New
Measurement of the Electron Magnetic Moment and the Fine Structure Constant
Remarkably, the famous
UW measurement of the electron magnetic moment has stood since 1987. With QED theory, this measurement has
determined the accepted value of the fine structure constant. This colloquium is about a new Harvard
measurement of these fundamental constants.
The new measurement has an uncertainty that is about six times smaller,
and it shifts the values by 1.7 standard deviations. One electron suspended in a Penning trap is
used for the new measurement, like in the old measurement. What is different is that the lowest quantum
levels of the spin and cyclotron motion are resolved, and the cyclotron as well
as spin frequencies are determined using quantum jump spectroscopy.

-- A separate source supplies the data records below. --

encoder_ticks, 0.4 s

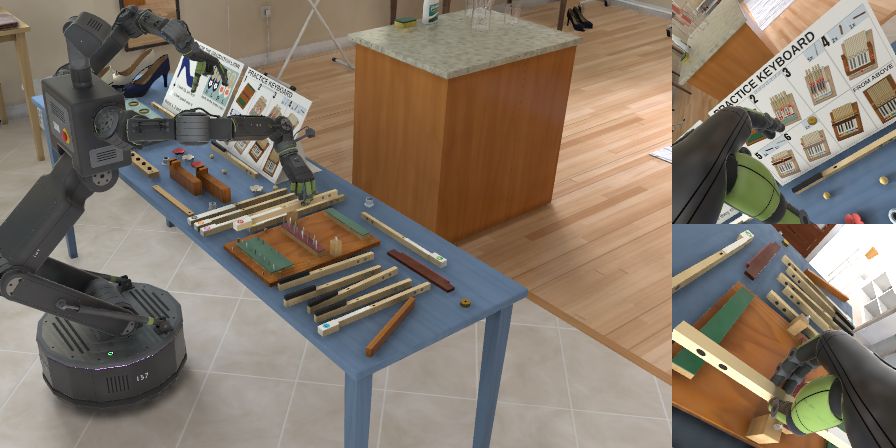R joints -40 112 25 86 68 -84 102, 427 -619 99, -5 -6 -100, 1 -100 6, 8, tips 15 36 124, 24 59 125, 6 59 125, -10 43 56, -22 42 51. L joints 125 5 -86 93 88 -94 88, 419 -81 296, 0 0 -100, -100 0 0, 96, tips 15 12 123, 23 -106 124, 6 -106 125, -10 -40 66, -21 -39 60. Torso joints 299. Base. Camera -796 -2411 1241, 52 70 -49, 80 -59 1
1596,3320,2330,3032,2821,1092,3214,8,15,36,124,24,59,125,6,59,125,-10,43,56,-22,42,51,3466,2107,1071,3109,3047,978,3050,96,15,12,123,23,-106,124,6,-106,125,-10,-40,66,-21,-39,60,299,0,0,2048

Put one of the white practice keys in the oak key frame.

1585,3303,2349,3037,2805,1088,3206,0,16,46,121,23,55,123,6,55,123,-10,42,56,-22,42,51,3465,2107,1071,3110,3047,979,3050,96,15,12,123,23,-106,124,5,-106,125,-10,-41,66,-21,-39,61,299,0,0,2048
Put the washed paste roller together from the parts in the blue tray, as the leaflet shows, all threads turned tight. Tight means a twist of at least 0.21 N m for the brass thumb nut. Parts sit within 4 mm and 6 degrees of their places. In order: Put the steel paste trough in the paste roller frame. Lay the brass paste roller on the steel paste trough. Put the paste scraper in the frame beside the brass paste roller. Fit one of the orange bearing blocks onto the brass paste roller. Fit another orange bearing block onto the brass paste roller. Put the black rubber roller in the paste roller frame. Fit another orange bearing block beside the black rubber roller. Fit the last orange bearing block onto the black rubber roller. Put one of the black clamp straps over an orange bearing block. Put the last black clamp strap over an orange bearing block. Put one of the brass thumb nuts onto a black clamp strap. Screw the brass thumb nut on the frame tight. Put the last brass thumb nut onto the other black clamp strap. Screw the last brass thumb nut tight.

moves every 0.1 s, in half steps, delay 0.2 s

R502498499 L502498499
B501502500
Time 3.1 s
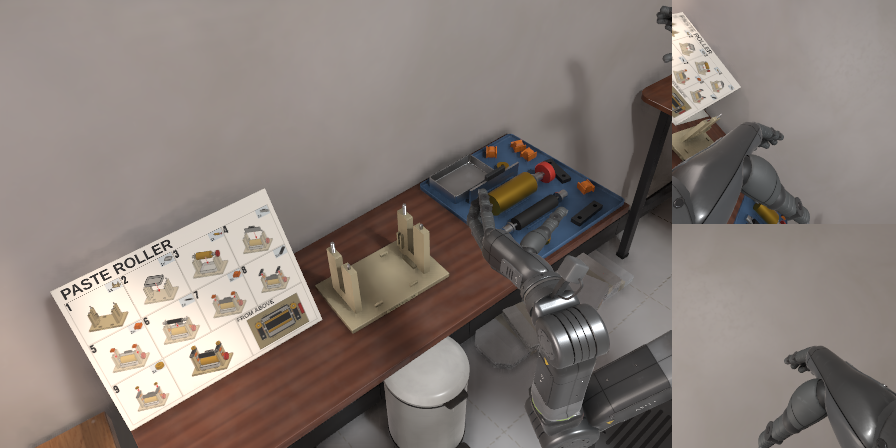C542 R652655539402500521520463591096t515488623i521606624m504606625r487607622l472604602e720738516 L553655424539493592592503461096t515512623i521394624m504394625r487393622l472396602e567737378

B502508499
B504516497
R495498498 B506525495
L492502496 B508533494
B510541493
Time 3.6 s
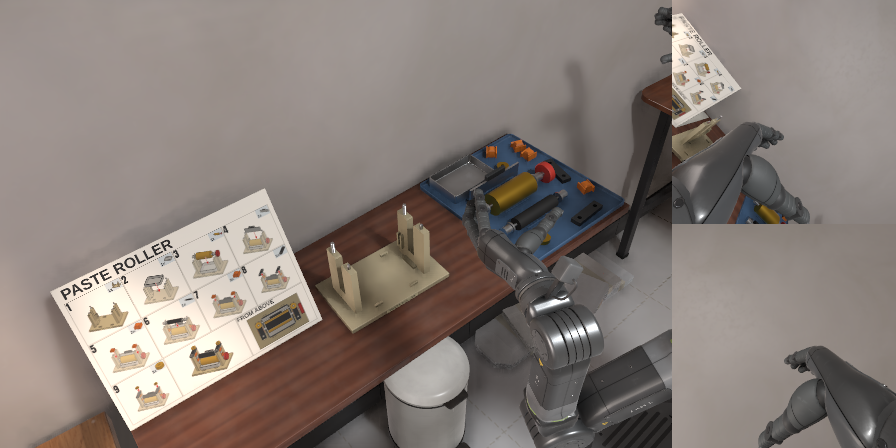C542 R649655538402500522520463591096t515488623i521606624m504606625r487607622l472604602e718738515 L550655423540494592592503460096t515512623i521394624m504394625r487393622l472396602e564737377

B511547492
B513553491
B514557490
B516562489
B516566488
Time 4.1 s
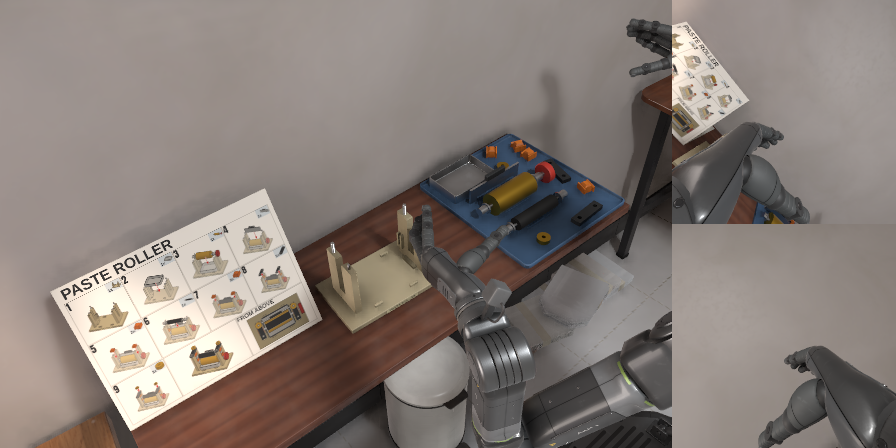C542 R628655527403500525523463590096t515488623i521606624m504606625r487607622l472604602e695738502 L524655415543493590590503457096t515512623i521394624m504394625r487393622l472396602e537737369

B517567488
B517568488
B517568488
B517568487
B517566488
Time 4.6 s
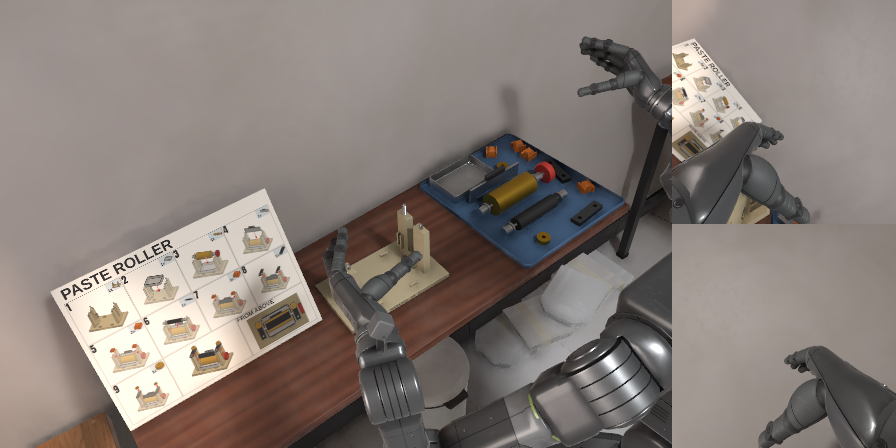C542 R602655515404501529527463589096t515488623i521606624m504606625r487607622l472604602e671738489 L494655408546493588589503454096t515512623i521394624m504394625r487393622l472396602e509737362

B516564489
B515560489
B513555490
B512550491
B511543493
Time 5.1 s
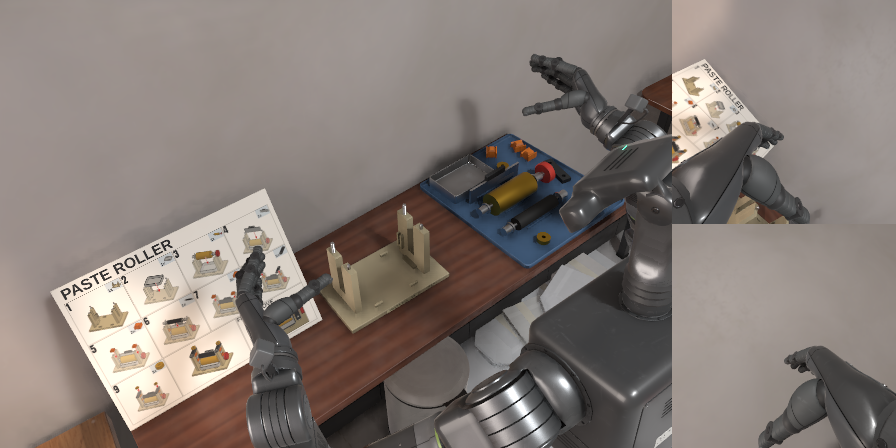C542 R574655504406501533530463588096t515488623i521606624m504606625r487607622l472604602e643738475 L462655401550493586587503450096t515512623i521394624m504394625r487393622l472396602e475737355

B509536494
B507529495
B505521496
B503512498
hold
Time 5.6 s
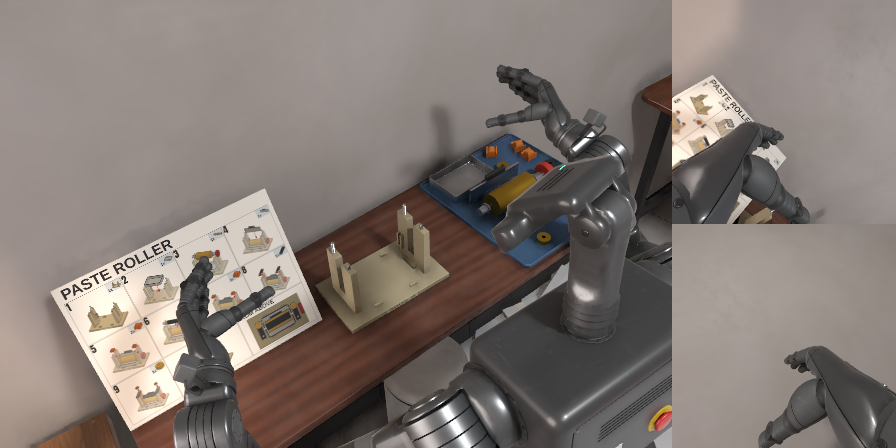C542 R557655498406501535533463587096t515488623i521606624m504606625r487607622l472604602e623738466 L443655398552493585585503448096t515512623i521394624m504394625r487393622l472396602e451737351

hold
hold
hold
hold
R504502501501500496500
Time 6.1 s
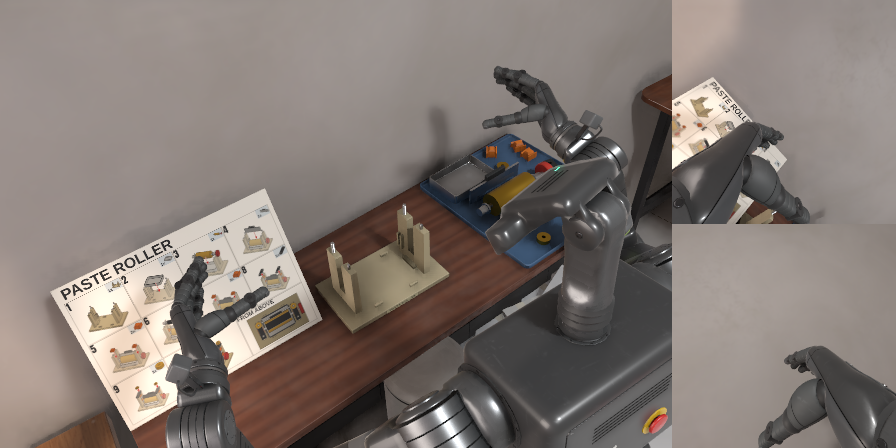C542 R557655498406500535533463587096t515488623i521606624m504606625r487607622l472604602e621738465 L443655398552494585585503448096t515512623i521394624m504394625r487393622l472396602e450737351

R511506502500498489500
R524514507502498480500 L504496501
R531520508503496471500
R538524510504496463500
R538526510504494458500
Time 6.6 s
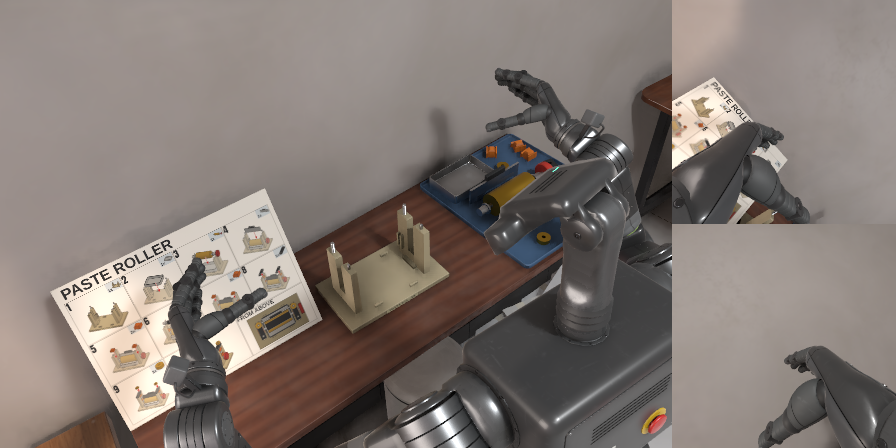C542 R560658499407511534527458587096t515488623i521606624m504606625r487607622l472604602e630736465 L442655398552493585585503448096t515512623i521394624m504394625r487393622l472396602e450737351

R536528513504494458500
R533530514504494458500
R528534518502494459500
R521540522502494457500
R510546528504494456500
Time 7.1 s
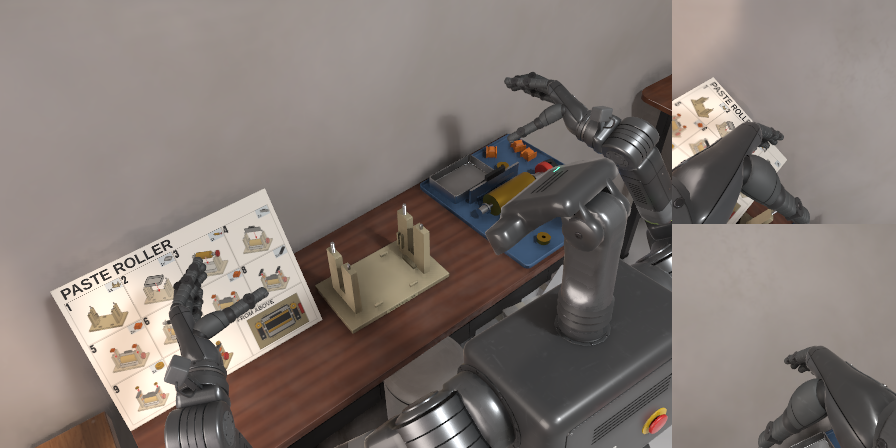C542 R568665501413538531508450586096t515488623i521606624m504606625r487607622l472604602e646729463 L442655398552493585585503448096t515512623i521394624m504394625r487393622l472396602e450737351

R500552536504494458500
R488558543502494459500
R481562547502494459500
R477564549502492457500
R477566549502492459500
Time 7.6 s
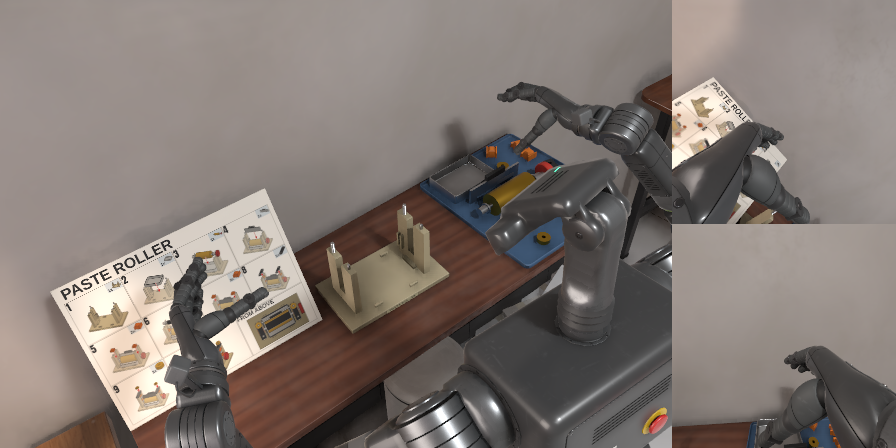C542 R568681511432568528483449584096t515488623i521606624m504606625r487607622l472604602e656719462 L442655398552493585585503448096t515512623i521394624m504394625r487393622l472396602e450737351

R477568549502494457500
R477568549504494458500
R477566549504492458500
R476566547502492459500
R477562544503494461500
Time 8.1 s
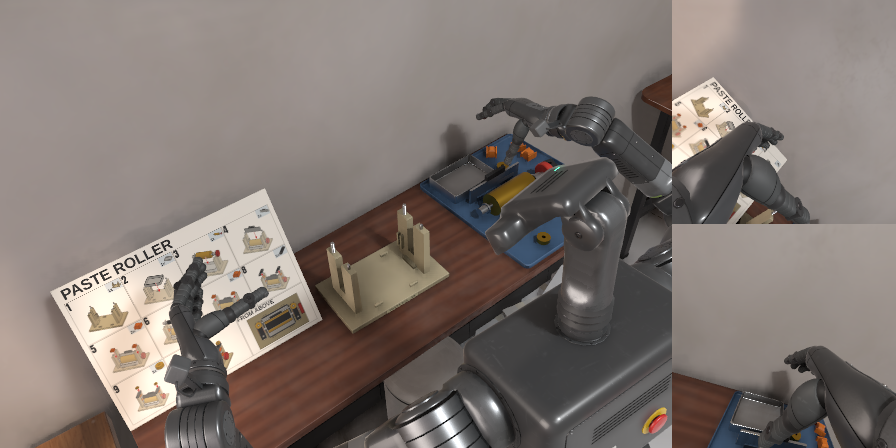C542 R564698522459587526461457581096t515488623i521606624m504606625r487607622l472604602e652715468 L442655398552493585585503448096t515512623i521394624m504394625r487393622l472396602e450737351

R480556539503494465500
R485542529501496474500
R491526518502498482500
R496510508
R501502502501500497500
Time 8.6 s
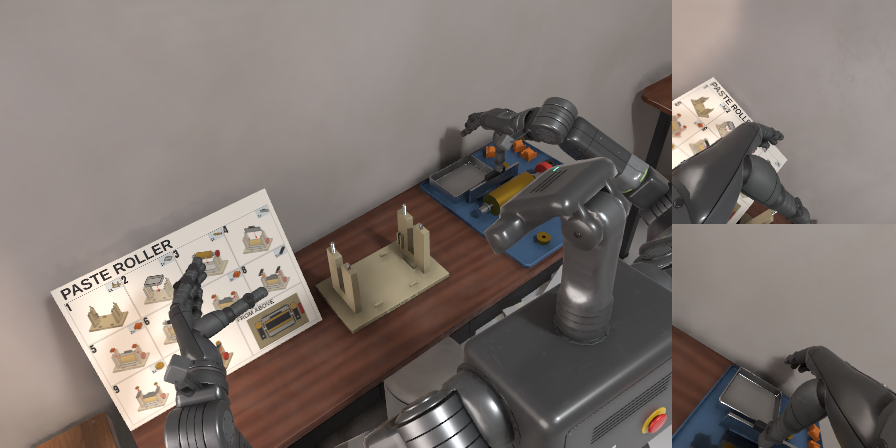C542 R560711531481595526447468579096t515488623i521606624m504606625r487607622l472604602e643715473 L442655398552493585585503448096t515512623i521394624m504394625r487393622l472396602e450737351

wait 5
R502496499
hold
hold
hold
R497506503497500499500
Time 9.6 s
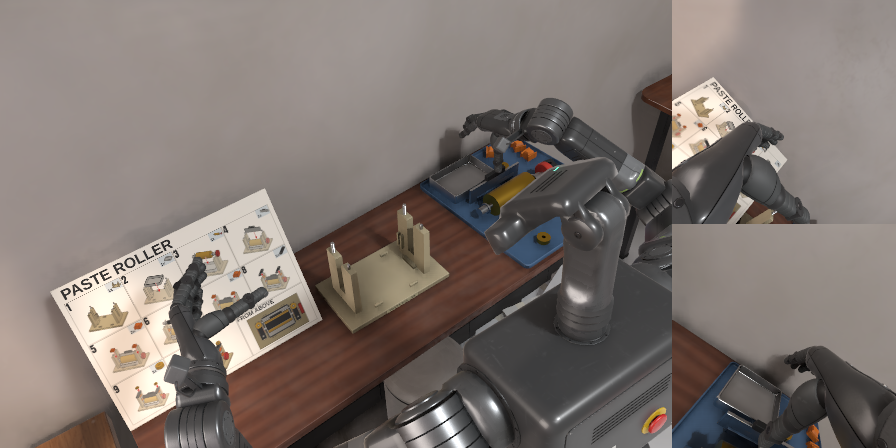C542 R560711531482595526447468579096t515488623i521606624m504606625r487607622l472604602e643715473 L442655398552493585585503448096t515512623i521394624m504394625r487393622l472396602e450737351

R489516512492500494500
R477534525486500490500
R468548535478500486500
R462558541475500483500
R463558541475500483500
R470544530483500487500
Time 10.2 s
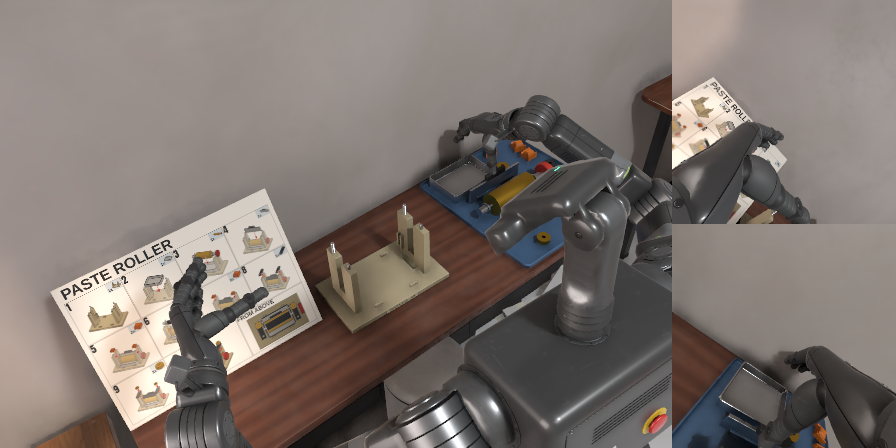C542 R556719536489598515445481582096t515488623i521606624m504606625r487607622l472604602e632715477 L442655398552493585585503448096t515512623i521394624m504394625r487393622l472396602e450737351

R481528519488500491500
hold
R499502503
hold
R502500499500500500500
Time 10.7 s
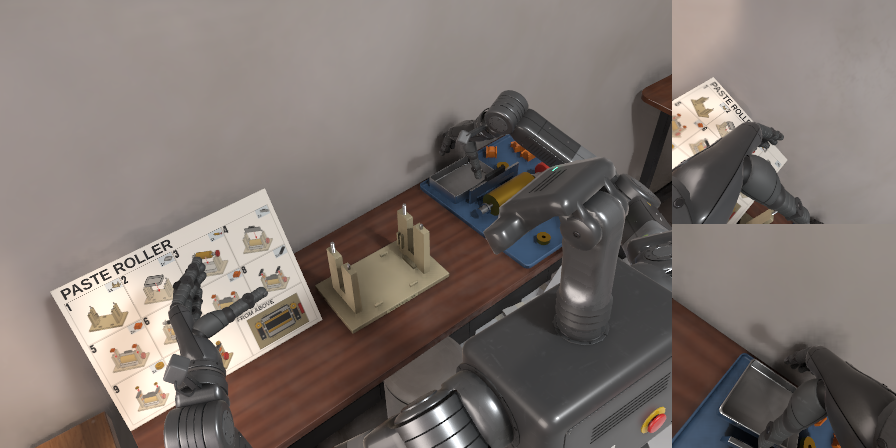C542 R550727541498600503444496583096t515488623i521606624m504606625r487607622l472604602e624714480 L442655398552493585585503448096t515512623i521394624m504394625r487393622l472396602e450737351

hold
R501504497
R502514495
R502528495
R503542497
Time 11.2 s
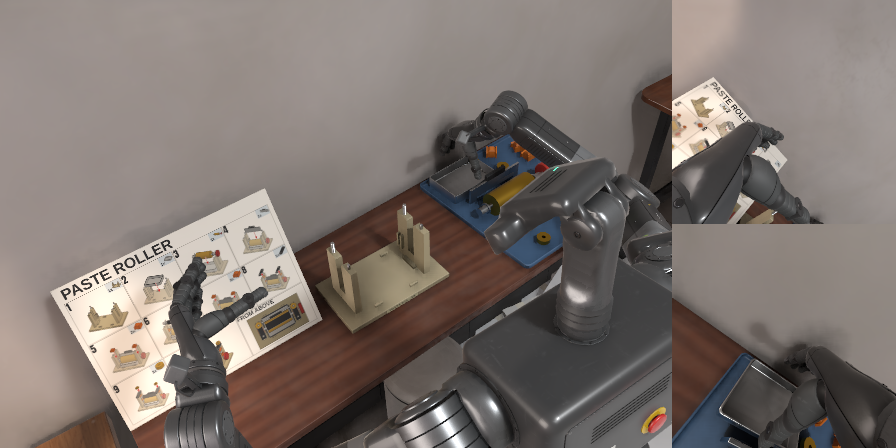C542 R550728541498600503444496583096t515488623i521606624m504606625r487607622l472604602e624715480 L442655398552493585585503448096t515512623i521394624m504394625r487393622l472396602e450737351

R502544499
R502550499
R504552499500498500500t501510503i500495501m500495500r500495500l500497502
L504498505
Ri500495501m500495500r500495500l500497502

In addition, a 0.1 mK Penning trap that is
also a cylindrical microwave cavity is used to control the radiation field, to
suppress spontaneous emission by more than a factor of 100, to control cavity
shifts, and to eliminate the blackbody photons that otherwise stimulate
excitations from the cyclotron ground state.
Finally, great signal-to-noise for one-quantum transitions is obtained
using electronic feedback to realize the first one-particle self-excited
oscillator. The new methods may also
allow a million times improved measurement of the 500 times small antiproton
magnetic moment.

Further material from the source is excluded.